Agent Patterns
Lab is built for agents. These patterns show how agents use sandboxed code and saved results to do real work — not toy demos, but workflows where "it works" becomes a URL you can verify.
Every run saves a result. For successful runs, that result can also serve as the proof artifact, handoff artifact, or review artifact.
Prove It
The core pattern.
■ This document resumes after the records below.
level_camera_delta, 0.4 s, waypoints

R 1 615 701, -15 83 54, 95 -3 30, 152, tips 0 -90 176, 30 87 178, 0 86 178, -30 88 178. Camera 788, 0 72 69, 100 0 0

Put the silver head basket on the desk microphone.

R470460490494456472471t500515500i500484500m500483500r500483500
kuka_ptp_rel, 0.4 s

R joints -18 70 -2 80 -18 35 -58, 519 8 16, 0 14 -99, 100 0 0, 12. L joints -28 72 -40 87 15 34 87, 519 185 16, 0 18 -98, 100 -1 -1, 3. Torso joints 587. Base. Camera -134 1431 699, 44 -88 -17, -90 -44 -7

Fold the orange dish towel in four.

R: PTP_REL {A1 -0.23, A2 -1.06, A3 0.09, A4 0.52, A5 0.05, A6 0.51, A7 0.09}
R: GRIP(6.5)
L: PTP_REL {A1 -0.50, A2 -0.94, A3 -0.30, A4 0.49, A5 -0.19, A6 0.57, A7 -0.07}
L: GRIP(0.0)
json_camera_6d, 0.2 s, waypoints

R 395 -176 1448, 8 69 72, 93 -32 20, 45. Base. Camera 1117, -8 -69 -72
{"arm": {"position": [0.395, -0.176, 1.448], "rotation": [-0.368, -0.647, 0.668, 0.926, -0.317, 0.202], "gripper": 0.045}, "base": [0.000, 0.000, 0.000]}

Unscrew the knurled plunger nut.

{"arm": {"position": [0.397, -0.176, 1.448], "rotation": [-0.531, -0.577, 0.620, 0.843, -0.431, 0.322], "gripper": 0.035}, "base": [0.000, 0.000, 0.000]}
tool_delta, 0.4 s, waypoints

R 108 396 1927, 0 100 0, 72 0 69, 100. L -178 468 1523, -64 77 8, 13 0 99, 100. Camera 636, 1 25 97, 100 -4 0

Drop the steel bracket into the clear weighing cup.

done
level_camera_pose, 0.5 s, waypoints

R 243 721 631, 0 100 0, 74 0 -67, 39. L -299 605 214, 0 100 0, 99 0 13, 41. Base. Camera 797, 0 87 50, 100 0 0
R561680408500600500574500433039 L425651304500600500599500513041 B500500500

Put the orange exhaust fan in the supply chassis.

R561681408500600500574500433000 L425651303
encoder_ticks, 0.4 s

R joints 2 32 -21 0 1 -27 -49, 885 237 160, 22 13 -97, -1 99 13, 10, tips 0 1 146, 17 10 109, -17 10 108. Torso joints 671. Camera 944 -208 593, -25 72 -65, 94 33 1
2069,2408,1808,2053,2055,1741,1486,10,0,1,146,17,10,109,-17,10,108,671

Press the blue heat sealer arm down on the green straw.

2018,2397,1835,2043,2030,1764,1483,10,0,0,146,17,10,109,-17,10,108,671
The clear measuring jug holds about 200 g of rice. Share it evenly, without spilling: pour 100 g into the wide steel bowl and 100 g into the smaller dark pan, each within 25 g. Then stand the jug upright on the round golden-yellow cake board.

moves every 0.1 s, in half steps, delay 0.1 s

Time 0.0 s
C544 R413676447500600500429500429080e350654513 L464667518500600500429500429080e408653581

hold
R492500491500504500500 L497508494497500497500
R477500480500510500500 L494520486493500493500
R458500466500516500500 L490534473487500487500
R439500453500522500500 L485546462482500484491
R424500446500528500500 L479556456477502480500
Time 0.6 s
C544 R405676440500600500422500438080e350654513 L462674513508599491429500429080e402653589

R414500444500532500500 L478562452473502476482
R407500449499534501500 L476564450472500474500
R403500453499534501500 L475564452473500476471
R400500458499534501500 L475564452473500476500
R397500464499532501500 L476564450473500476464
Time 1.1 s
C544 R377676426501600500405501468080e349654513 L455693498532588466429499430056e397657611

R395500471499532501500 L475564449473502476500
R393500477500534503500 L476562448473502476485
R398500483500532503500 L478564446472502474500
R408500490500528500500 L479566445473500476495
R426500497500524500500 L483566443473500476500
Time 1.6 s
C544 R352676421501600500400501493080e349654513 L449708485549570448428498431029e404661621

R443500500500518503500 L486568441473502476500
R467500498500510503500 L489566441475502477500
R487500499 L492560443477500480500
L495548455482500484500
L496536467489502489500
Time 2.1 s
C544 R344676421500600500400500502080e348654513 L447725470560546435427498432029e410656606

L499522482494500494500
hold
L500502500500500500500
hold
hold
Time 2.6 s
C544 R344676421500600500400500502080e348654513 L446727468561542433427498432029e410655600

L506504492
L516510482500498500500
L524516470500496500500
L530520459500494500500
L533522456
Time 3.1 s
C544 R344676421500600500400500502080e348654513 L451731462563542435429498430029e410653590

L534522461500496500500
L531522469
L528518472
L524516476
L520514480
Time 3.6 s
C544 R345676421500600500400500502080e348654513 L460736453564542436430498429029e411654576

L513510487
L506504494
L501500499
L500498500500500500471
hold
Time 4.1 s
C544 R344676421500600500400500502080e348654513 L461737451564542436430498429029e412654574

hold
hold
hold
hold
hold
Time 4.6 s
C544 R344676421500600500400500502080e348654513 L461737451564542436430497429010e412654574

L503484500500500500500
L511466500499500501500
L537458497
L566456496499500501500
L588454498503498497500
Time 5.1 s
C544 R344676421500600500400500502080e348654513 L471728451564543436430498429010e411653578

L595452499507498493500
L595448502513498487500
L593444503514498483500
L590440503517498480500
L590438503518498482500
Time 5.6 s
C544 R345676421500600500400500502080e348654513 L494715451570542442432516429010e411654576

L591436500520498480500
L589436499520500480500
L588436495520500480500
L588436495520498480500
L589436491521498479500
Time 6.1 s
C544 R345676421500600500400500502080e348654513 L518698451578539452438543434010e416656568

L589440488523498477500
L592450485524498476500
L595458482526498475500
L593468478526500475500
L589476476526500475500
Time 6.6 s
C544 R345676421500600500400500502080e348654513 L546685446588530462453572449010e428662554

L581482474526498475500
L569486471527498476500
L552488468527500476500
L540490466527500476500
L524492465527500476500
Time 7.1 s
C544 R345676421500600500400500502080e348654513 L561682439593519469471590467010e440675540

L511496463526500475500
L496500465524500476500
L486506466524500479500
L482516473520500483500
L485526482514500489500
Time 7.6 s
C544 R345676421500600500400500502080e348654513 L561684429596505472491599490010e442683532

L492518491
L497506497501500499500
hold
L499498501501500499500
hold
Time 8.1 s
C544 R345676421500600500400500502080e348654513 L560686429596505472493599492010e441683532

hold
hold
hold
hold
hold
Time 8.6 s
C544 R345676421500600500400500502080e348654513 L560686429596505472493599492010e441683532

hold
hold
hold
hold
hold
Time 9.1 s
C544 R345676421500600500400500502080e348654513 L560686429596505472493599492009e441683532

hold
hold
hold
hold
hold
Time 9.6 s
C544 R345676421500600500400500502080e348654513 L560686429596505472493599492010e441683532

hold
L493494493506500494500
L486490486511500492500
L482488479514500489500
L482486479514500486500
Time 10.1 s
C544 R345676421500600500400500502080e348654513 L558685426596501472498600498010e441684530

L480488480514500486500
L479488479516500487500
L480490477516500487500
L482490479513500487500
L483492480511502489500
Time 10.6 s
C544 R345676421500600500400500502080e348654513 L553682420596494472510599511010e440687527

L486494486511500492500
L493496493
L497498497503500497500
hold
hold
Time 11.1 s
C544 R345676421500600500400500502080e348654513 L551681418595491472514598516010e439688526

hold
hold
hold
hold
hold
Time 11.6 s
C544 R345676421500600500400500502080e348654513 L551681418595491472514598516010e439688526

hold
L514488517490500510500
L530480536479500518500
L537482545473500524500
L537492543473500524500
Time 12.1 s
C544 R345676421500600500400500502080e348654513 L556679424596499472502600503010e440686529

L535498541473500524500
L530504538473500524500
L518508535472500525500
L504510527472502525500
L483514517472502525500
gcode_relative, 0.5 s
An agent makes a claim — "this function handles edge cases." Instead of asserting, it proves.
How it works:
- Agent defines the edge cases and expected outputs
- Agent implements the function in a fresh sandbox and runs every case
- Final step asserts every result and returns a verdict
In a successful Prove It run, the result shows the cases, actual outputs, pass flags, and final verdict. That run's JSON is the proof artifact you can share.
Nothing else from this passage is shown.